Levi Strauss-Aktie: Starkes Quartal – aber es gibt einen Haken!

Levi Strauss meldet starkes Umsatzwachstum und übertrifft Gewinnerwartungen, leidet jedoch unter sinkenden Margen durch Zölle und steigende Kosten. Die Jahresprognose wird angehoben.

Auf einen Blick:
  • Q1-Umsatz steigt um 14% auf 1,7 Milliarden Dollar
  • Bereinigtes EPS von 0,42 Dollar übertrifft Konsens
  • Margen unter Druck durch Zölle und höhere Werbekosten
  • CFO Harmit Singh kündigt seinen Abgang an

Fünf Prozent nach oben, auf 20,65 Dollar im nachbörslichen Handel. So reagierten Anleger am Dienstagabend auf die Quartalszahlen von Levi Strauss. Wer die Pressemitteilung allerdings in Ruhe liest, stellt fest: Der Jubel ist nur halb verdient.

CEO Michelle Gass sprach von „sehr starker finanzieller Performance“ im ersten Quartal, getragen von Wachstum in allen Regionen und Kanälen. Der Umsatz kletterte um 14 Prozent auf 1,7 Milliarden Dollar, organisch waren es immerhin neun Prozent. Das bereingte EPS lag bei 0,42 Dollar, gegenüber 0,38 Dollar im Vorjahr. Der Adjusted EBIT kam mit 218 Millionen Dollar deutlich über dem Analystenkonsens von 198 Millionen Dollar herein. Soweit, so gut.

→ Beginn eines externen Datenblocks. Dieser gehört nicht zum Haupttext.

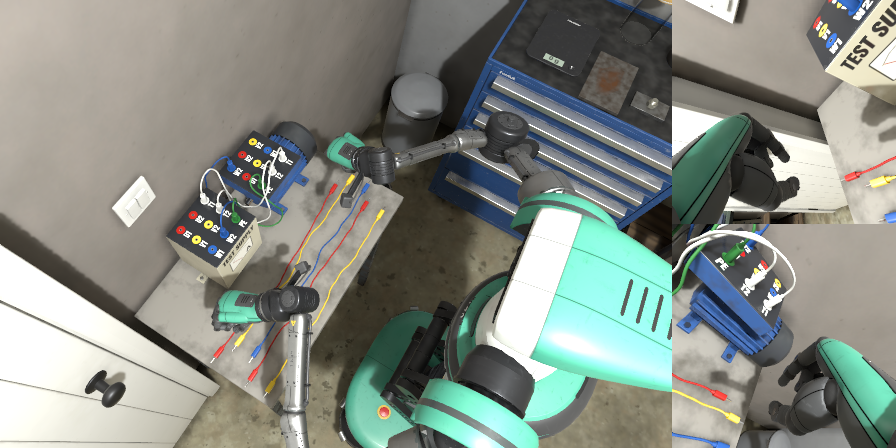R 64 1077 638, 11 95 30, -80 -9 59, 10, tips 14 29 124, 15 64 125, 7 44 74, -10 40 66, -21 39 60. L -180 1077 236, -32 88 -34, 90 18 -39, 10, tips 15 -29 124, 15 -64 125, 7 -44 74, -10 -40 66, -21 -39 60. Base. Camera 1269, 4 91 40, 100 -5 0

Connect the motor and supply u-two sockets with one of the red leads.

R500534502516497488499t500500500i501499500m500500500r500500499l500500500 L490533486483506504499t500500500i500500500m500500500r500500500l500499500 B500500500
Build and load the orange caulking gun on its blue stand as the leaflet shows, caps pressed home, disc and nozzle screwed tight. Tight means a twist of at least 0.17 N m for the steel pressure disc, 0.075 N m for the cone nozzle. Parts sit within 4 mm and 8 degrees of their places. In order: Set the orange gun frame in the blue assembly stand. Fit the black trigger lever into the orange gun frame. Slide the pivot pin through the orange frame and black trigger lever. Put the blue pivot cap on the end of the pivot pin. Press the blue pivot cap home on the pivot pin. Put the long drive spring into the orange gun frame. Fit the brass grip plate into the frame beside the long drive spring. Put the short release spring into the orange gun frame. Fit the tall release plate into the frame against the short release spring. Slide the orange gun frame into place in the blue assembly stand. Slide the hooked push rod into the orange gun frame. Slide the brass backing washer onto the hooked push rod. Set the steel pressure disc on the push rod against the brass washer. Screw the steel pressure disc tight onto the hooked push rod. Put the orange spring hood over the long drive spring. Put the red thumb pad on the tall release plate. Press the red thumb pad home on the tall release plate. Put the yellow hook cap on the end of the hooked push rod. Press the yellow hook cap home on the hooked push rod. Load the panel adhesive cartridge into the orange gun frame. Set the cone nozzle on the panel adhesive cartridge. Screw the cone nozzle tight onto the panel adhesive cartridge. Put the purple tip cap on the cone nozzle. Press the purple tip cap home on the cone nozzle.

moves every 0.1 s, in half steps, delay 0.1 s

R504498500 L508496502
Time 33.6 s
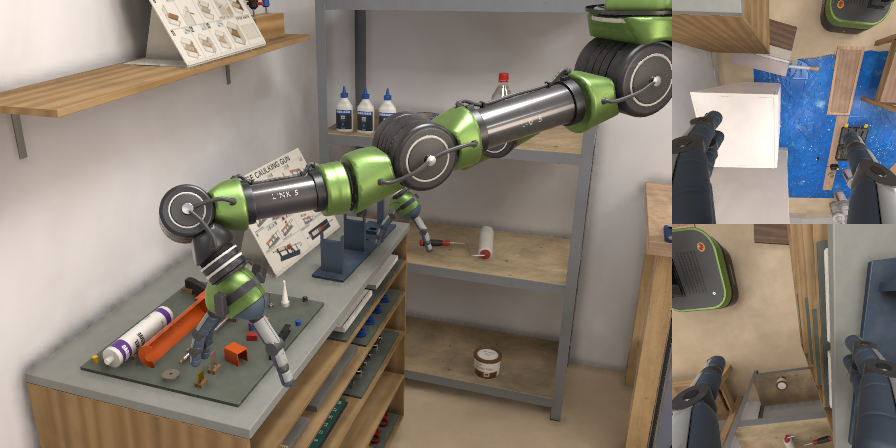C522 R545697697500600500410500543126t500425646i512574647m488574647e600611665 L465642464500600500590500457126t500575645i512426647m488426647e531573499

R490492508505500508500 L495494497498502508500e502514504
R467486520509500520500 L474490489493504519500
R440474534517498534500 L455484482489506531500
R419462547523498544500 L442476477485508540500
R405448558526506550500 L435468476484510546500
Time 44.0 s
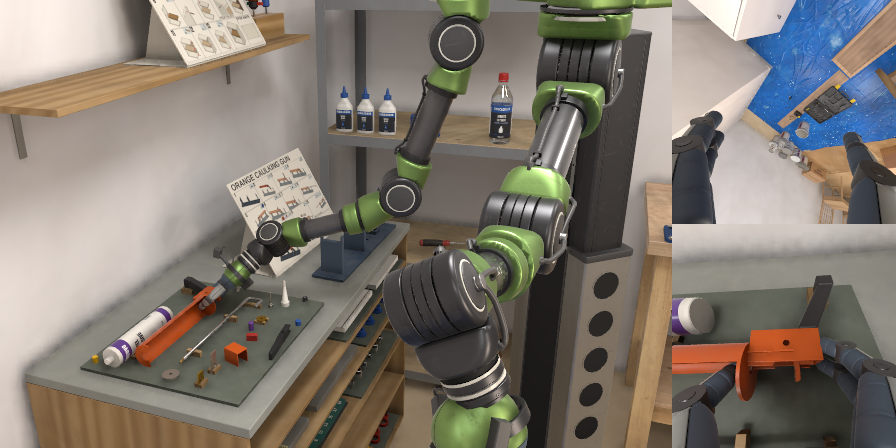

Die Margen erzählen eine andere Geschichte

Denn während oben mehr reinkommt, knabbern unten gleich mehrere Faktoren am Ergebnis. Die Bruttomarge fiel leicht auf 61,9 Prozent, nach 62,1 Prozent im Vorjahresquartal. Grund dafür: Zölle. Teilweise abgefedert zwar durch Preiserhöhungen und weniger Rabattaktionen, aber eben nur teilweise.

Noch deutlicher wird der Margendruck beim Blick auf die operative Ebene. Die bereinigte EBIT-Marge sank von 13,4 auf 12,5 Prozent. Die SGA-Kosten schossen von 749 auf 872 Millionen Dollar hoch, bereinigt ein Plus von 15,7 Prozent. Ein großer Brocken davon geht auf die neue Werbekampagne „Behind Every Original“ zurück, dazu kamen höhere Umsatzvolumina und Währungseffekte.

Levi Strauss & Co. Aktie Chart

Guidance angehoben, Chef geht

Immerhin hebt Levi Strauss die Jahresprognose an. Für das Gesamtjahr erwartet das Unternehmen nun ein Umsatzwachstum von 5,5 bis 6,5 Prozent. Das EPS soll zwischen 1,42 und 1,48 Dollar landen, Mittelpunkt 1,45 Dollar, minimal unter dem Konsens von 1,46 Dollar. Gass betonte, man bleibe „vorsichtig“ angesichts des externen Umfelds. Ein Wort, das man bei Levi Strauss wohl öfter hören wird, solange die Zollpolitik in Washington so unberechenbar bleibt.

Dann noch das: Finanzchef Harmit Singh verlässt das Unternehmen. Er ist seit 2013 an Bord, hat die Rolle zuletzt um die des Chief Growth Officer erweitert und gilt als einer der Architekten der Transformation. Levi Strauss hat eine Nachfolgersuche eingeleitet, Singh bleibt bis zur Übergabe. Solche Abgänge kommen selten zum perfekten Zeitpunkt.

Die Aktie notiert aktuell nach Handelsschluss bei 19,71 Dollar, die 52-Wochen-Spanne reicht von 12,17 bis 24,82 Dollar. Bis zum alten Hoch ist also noch ein stückweit Weg. Und der Zollgegenwind weht weiter.